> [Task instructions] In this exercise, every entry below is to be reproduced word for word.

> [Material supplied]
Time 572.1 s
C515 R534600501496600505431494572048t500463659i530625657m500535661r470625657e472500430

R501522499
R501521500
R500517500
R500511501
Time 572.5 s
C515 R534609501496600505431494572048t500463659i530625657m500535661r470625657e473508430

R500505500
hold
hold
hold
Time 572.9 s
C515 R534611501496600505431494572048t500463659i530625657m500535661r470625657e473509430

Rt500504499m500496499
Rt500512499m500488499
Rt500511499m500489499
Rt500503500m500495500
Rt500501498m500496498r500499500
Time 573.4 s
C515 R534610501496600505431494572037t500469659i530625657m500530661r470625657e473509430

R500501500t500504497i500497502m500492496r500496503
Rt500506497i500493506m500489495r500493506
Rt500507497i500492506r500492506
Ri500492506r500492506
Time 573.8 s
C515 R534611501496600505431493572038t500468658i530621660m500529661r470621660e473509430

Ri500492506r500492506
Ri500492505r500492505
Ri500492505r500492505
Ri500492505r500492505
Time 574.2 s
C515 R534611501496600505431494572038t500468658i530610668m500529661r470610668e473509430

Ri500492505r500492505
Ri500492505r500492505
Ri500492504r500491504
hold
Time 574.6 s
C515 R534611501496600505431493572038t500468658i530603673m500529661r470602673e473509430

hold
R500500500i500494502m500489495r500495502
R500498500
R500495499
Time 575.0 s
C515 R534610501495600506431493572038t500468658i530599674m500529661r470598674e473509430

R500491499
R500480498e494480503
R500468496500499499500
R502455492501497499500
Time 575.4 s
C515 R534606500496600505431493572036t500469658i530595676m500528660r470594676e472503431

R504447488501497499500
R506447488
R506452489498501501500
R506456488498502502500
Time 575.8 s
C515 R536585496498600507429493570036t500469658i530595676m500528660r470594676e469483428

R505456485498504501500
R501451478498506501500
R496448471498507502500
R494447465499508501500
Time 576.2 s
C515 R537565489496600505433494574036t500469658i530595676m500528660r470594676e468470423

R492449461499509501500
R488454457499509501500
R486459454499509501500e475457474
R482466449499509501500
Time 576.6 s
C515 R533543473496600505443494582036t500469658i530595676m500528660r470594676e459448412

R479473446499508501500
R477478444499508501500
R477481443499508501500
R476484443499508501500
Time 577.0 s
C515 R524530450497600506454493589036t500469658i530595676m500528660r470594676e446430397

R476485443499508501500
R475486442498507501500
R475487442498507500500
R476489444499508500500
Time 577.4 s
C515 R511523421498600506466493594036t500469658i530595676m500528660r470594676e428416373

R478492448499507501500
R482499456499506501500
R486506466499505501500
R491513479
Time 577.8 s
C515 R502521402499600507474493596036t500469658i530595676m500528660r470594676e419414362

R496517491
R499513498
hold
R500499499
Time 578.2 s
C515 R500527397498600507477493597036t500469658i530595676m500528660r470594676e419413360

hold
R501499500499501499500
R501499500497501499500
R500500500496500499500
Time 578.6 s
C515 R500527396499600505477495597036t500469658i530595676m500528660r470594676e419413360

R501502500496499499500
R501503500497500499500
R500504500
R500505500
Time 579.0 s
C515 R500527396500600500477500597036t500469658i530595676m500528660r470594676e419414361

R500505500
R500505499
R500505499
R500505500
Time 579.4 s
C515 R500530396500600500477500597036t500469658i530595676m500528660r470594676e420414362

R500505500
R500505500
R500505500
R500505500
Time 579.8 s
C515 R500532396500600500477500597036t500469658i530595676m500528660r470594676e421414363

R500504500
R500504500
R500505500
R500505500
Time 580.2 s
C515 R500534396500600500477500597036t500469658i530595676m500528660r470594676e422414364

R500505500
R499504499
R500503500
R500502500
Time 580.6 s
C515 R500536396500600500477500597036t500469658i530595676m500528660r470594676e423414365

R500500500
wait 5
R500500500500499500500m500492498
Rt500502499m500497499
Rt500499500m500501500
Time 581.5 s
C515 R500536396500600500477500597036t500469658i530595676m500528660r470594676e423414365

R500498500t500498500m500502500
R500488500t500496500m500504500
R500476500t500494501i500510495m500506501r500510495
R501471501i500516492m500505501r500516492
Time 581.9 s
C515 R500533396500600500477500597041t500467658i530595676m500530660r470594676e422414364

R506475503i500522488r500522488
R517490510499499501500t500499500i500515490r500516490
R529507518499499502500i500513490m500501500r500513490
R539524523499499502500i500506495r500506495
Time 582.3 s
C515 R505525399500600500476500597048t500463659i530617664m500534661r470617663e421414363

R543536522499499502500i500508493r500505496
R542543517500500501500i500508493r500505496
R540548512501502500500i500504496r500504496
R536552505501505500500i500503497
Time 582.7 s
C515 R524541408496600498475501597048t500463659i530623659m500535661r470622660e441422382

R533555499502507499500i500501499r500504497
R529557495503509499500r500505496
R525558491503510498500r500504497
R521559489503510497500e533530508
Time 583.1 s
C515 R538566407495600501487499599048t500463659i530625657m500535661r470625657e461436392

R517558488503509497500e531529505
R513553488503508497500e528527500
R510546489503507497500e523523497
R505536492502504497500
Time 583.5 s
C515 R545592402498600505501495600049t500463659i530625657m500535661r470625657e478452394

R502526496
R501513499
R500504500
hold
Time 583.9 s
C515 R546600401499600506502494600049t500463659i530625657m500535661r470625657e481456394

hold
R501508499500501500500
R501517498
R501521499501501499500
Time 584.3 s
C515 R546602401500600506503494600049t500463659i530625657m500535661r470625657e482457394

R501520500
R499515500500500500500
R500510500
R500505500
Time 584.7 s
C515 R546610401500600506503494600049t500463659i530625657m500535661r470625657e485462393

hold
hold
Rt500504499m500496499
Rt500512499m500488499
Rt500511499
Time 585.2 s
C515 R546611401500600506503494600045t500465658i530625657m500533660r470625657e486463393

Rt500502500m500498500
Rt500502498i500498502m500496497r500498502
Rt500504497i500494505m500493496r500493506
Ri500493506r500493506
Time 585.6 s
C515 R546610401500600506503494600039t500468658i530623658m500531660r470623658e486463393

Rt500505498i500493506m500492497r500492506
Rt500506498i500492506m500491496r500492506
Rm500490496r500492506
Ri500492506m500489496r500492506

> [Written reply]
Time 572.1 s
C515 R534600501496600505431494572048t500463659i530625657m500535661r470625657e472500430

R501522499
R501521500
R500517500
R500511501
Time 572.5 s
C515 R534609501496600505431494572048t500463659i530625657m500535661r470625657e473508430

R500505500
hold
hold
hold
Time 572.9 s
C515 R534611501496600505431494572048t500463659i530625657m500535661r470625657e473509430

Rt500504499m500496499
Rt500512499m500488499
Rt500511499m500489499
Rt500503500m500495500
Rt500501498m500496498r500499500
Time 573.4 s
C515 R534610501496600505431494572037t500469659i530625657m500530661r470625657e473509430

R500501500t500504497i500497502m500492496r500496503
Rt500506497i500493506m500489495r500493506
Rt500507497i500492506r500492506
Ri500492506r500492506
Time 573.8 s
C515 R534611501496600505431493572038t500468658i530621660m500529661r470621660e473509430

Ri500492506r500492506
Ri500492505r500492505
Ri500492505r500492505
Ri500492505r500492505
Time 574.2 s
C515 R534611501496600505431494572038t500468658i530610668m500529661r470610668e473509430

Ri500492505r500492505
Ri500492505r500492505
Ri500492504r500491504
hold
Time 574.6 s
C515 R534611501496600505431493572038t500468658i530603673m500529661r470602673e473509430

hold
R500500500i500494502m500489495r500495502
R500498500
R500495499
Time 575.0 s
C515 R534610501495600506431493572038t500468658i530599674m500529661r470598674e473509430

R500491499
R500480498e494480503
R500468496500499499500
R502455492501497499500
Time 575.4 s
C515 R534606500496600505431493572036t500469658i530595676m500528660r470594676e472503431

R504447488501497499500
R506447488
R506452489498501501500
R506456488498502502500
Time 575.8 s
C515 R536585496498600507429493570036t500469658i530595676m500528660r470594676e469483428

R505456485498504501500
R501451478498506501500
R496448471498507502500
R494447465499508501500
Time 576.2 s
C515 R537565489496600505433494574036t500469658i530595676m500528660r470594676e468470423

R492449461499509501500
R488454457499509501500
R486459454499509501500e475457474
R482466449499509501500
Time 576.6 s
C515 R533543473496600505443494582036t500469658i530595676m500528660r470594676e459448412

R479473446499508501500
R477478444499508501500
R477481443499508501500
R476484443499508501500
Time 577.0 s
C515 R524530450497600506454493589036t500469658i530595676m500528660r470594676e446430397

R476485443499508501500
R475486442498507501500
R475487442498507500500
R476489444499508500500
Time 577.4 s
C515 R511523421498600506466493594036t500469658i530595676m500528660r470594676e428416373

R478492448499507501500
R482499456499506501500
R486506466499505501500
R491513479
Time 577.8 s
C515 R502521402499600507474493596036t500469658i530595676m500528660r470594676e419414362

R496517491
R499513498
hold
R500499499
Time 578.2 s
C515 R500527397498600507477493597036t500469658i530595676m500528660r470594676e419413360

hold
R501499500499501499500
R501499500497501499500
R500500500496500499500
Time 578.6 s
C515 R500527396499600505477495597036t500469658i530595676m500528660r470594676e419413360

R501502500496499499500
R501503500497500499500
R500504500
R500505500
Time 579.0 s
C515 R500527396500600500477500597036t500469658i530595676m500528660r470594676e419414361

R500505500
R500505499
R500505499
R500505500
Time 579.4 s
C515 R500530396500600500477500597036t500469658i530595676m500528660r470594676e420414362

R500505500
R500505500
R500505500
R500505500
Time 579.8 s
C515 R500532396500600500477500597036t500469658i530595676m500528660r470594676e421414363

R500504500
R500504500
R500505500
R500505500
Time 580.2 s
C515 R500534396500600500477500597036t500469658i530595676m500528660r470594676e422414364

R500505500
R499504499
R500503500
R500502500
Time 580.6 s
C515 R500536396500600500477500597036t500469658i530595676m500528660r470594676e423414365

R500500500
wait 5
R500500500500499500500m500492498
Rt500502499m500497499
Rt500499500m500501500
Time 581.5 s
C515 R500536396500600500477500597036t500469658i530595676m500528660r470594676e423414365

R500498500t500498500m500502500
R500488500t500496500m500504500
R500476500t500494501i500510495m500506501r500510495
R501471501i500516492m500505501r500516492
Time 581.9 s
C515 R500533396500600500477500597041t500467658i530595676m500530660r470594676e422414364

R506475503i500522488r500522488
R517490510499499501500t500499500i500515490r500516490
R529507518499499502500i500513490m500501500r500513490
R539524523499499502500i500506495r500506495
Time 582.3 s
C515 R505525399500600500476500597048t500463659i530617664m500534661r470617663e421414363

R543536522499499502500i500508493r500505496
R542543517500500501500i500508493r500505496
R540548512501502500500i500504496r500504496
R536552505501505500500i500503497
Time 582.7 s
C515 R524541408496600498475501597048t500463659i530623659m500535661r470622660e441422382

R533555499502507499500i500501499r500504497
R529557495503509499500r500505496
R525558491503510498500r500504497
R521559489503510497500e533530508
Time 583.1 s
C515 R538566407495600501487499599048t500463659i530625657m500535661r470625657e461436392

R517558488503509497500e531529505
R513553488503508497500e528527500
R510546489503507497500e523523497
R505536492502504497500
Time 583.5 s
C515 R545592402498600505501495600049t500463659i530625657m500535661r470625657e478452394

R502526496
R501513499
R500504500
hold
Time 583.9 s
C515 R546600401499600506502494600049t500463659i530625657m500535661r470625657e481456394

hold
R501508499500501500500
R501517498
R501521499501501499500
Time 584.3 s
C515 R546602401500600506503494600049t500463659i530625657m500535661r470625657e482457394

R501520500
R499515500500500500500
R500510500
R500505500
Time 584.7 s
C515 R546610401500600506503494600049t500463659i530625657m500535661r470625657e485462393

hold
hold
Rt500504499m500496499
Rt500512499m500488499
Rt500511499
Time 585.2 s
C515 R546611401500600506503494600045t500465658i530625657m500533660r470625657e486463393

Rt500502500m500498500
Rt500502498i500498502m500496497r500498502
Rt500504497i500494505m500493496r500493506
Ri500493506r500493506
Time 585.6 s
C515 R546610401500600506503494600039t500468658i530623658m500531660r470623658e486463393

Rt500505498i500493506m500492497r500492506
Rt500506498i500492506m500491496r500492506
Rm500490496r500492506
Ri500492506m500489496r500492506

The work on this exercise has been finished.